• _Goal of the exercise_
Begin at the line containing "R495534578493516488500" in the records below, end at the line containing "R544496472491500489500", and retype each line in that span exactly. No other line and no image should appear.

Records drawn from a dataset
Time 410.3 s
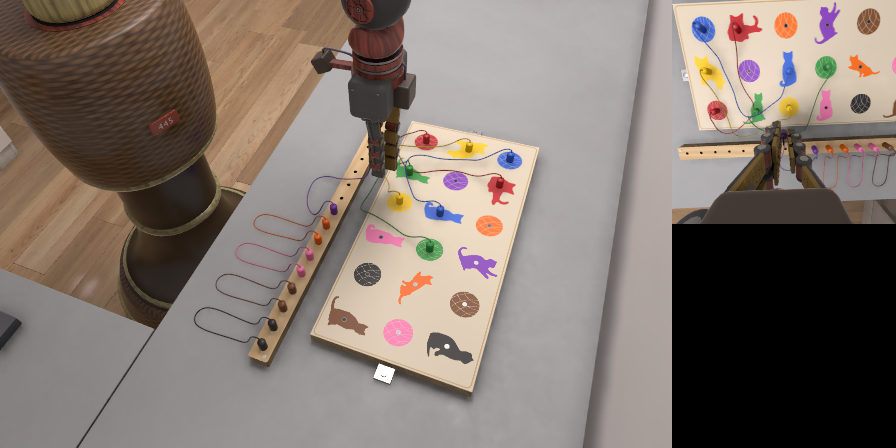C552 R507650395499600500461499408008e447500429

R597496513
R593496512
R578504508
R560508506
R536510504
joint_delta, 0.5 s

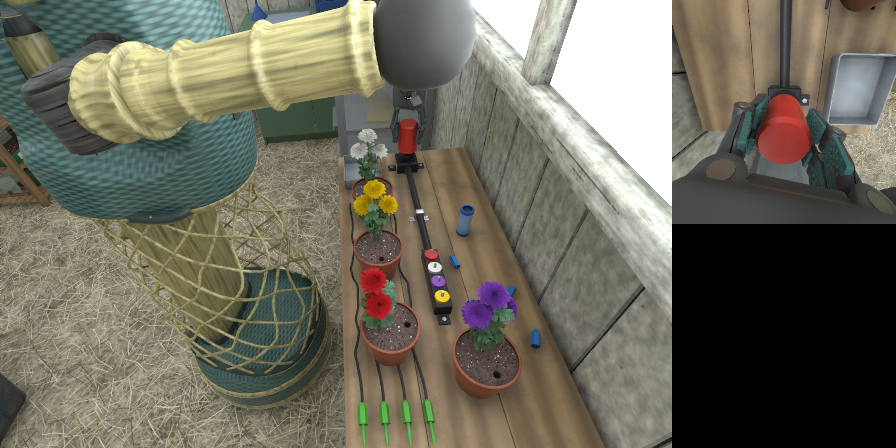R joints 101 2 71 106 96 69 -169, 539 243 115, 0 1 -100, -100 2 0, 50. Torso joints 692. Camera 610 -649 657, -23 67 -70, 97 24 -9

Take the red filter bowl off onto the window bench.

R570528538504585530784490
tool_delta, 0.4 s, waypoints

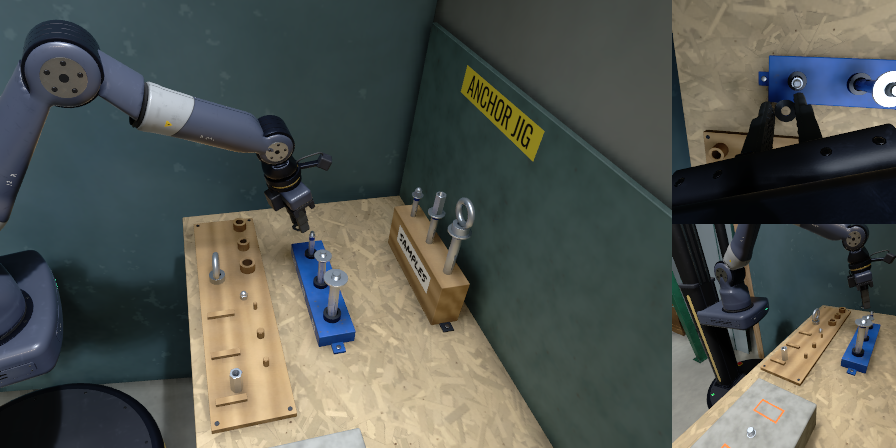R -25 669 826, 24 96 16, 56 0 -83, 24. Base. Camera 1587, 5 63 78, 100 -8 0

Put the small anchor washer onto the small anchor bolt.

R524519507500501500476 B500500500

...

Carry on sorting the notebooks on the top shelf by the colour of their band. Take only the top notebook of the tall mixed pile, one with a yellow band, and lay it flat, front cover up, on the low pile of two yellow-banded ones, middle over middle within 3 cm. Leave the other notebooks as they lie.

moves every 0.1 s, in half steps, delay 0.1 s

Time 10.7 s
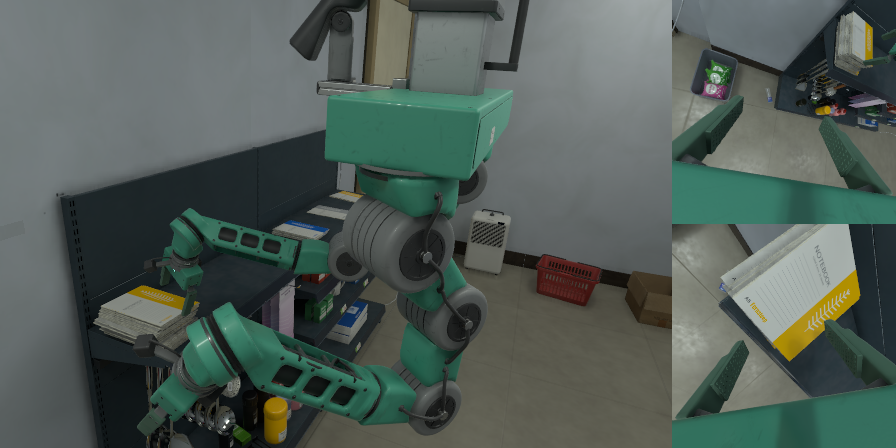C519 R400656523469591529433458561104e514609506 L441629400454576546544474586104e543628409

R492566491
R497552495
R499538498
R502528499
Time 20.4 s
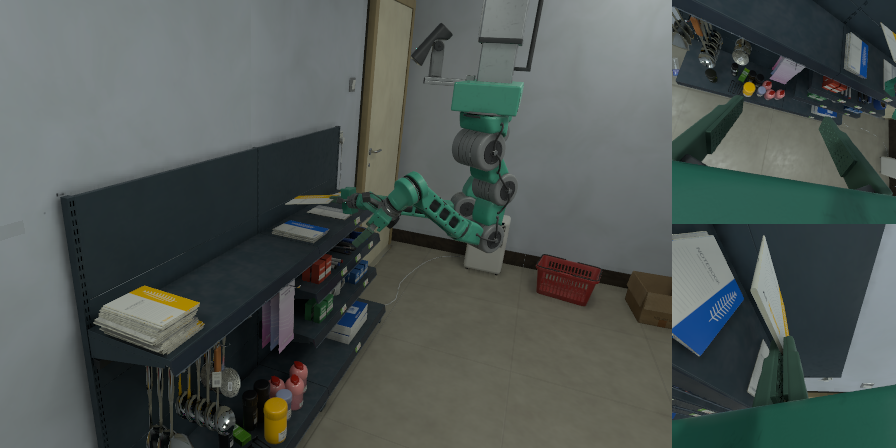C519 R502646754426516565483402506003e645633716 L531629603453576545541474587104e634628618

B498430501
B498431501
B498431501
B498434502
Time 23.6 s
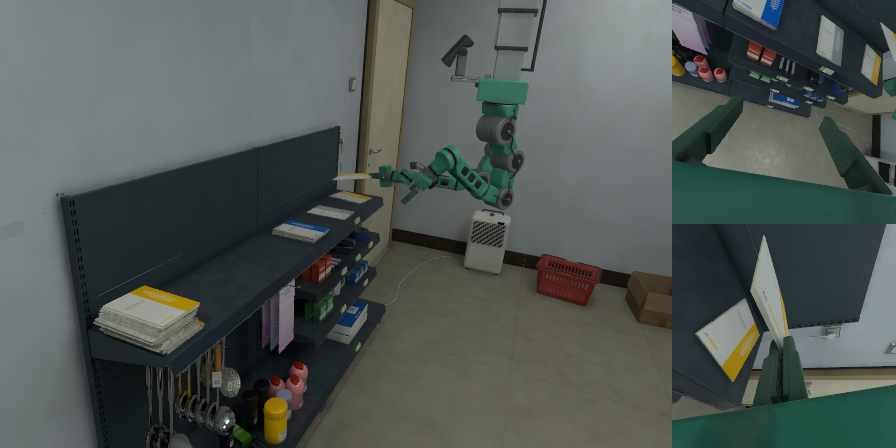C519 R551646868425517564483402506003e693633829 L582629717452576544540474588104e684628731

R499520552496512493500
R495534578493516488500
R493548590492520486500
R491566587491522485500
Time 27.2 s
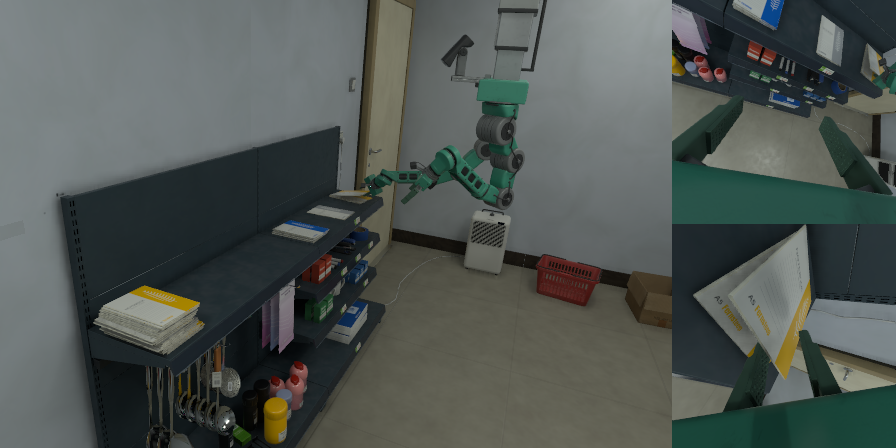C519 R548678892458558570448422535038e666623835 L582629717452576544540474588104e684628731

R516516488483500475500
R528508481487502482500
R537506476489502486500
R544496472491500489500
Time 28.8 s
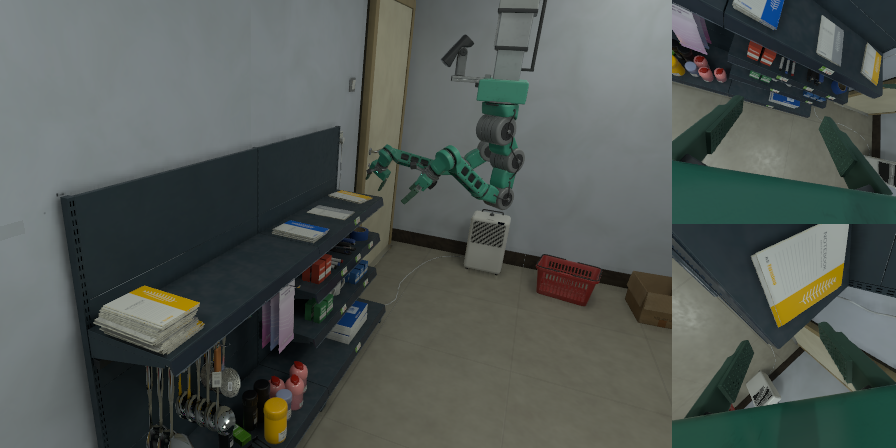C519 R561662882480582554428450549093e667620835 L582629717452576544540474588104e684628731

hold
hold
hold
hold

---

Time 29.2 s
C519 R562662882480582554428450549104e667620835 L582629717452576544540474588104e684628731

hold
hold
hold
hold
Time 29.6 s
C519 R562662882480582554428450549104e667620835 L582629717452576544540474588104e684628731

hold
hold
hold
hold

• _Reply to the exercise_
R495534578493516488500
R493548590492520486500
R491566587491522485500
Time 27.2 s
C519 R548678892458558570448422535038e666623835 L582629717452576544540474588104e684628731

R516516488483500475500
R528508481487502482500
R537506476489502486500
R544496472491500489500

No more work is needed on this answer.